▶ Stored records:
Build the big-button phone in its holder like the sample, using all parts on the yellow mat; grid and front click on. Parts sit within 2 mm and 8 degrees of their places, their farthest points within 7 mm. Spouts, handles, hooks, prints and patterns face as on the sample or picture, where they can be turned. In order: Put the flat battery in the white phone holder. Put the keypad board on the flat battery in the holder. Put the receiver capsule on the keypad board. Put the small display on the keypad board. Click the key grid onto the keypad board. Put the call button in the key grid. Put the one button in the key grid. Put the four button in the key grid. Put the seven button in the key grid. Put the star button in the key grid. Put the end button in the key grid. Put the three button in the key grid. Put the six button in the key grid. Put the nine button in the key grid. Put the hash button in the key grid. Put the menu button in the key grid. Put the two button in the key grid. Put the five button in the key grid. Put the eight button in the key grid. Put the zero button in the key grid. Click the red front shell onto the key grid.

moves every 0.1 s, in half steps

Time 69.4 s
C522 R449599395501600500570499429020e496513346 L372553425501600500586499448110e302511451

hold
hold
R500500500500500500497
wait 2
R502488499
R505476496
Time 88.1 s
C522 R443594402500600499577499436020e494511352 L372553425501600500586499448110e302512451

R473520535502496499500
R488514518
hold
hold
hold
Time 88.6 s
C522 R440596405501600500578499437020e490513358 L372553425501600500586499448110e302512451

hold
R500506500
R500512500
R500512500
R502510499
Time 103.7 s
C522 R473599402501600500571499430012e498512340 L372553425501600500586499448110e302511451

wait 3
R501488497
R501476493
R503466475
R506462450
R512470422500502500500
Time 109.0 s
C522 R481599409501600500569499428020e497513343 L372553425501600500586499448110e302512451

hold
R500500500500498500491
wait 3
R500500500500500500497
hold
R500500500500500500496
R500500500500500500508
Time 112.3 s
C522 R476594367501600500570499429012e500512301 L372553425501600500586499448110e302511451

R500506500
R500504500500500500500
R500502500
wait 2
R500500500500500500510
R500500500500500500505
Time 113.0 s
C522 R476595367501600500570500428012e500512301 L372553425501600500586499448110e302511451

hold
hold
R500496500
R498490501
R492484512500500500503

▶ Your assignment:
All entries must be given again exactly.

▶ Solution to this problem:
Build the big-button phone in its holder like the sample, using all parts on the yellow mat; grid and front click on. Parts sit within 2 mm and 8 degrees of their places, their farthest points within 7 mm. Spouts, handles, hooks, prints and patterns face as on the sample or picture, where they can be turned. In order: Put the flat battery in the white phone holder. Put the keypad board on the flat battery in the holder. Put the receiver capsule on the keypad board. Put the small display on the keypad board. Click the key grid onto the keypad board. Put the call button in the key grid. Put the one button in the key grid. Put the four button in the key grid. Put the seven button in the key grid. Put the star button in the key grid. Put the end button in the key grid. Put the three button in the key grid. Put the six button in the key grid. Put the nine button in the key grid. Put the hash button in the key grid. Put the menu button in the key grid. Put the two button in the key grid. Put the five button in the key grid. Put the eight button in the key grid. Put the zero button in the key grid. Click the red front shell onto the key grid.

moves every 0.1 s, in half steps

Time 69.4 s
C522 R449599395501600500570499429020e496513346 L372553425501600500586499448110e302511451

hold
hold
R500500500500500500497
wait 2
R502488499
R505476496
Time 88.1 s
C522 R443594402500600499577499436020e494511352 L372553425501600500586499448110e302512451

R473520535502496499500
R488514518
hold
hold
hold
Time 88.6 s
C522 R440596405501600500578499437020e490513358 L372553425501600500586499448110e302512451

hold
R500506500
R500512500
R500512500
R502510499
Time 103.7 s
C522 R473599402501600500571499430012e498512340 L372553425501600500586499448110e302511451

wait 3
R501488497
R501476493
R503466475
R506462450
R512470422500502500500
Time 109.0 s
C522 R481599409501600500569499428020e497513343 L372553425501600500586499448110e302512451

hold
R500500500500498500491
wait 3
R500500500500500500497
hold
R500500500500500500496
R500500500500500500508
Time 112.3 s
C522 R476594367501600500570499429012e500512301 L372553425501600500586499448110e302511451

R500506500
R500504500500500500500
R500502500
wait 2
R500500500500500500510
R500500500500500500505
Time 113.0 s
C522 R476595367501600500570500428012e500512301 L372553425501600500586499448110e302511451

hold
hold
R500496500
R498490501
R492484512500500500503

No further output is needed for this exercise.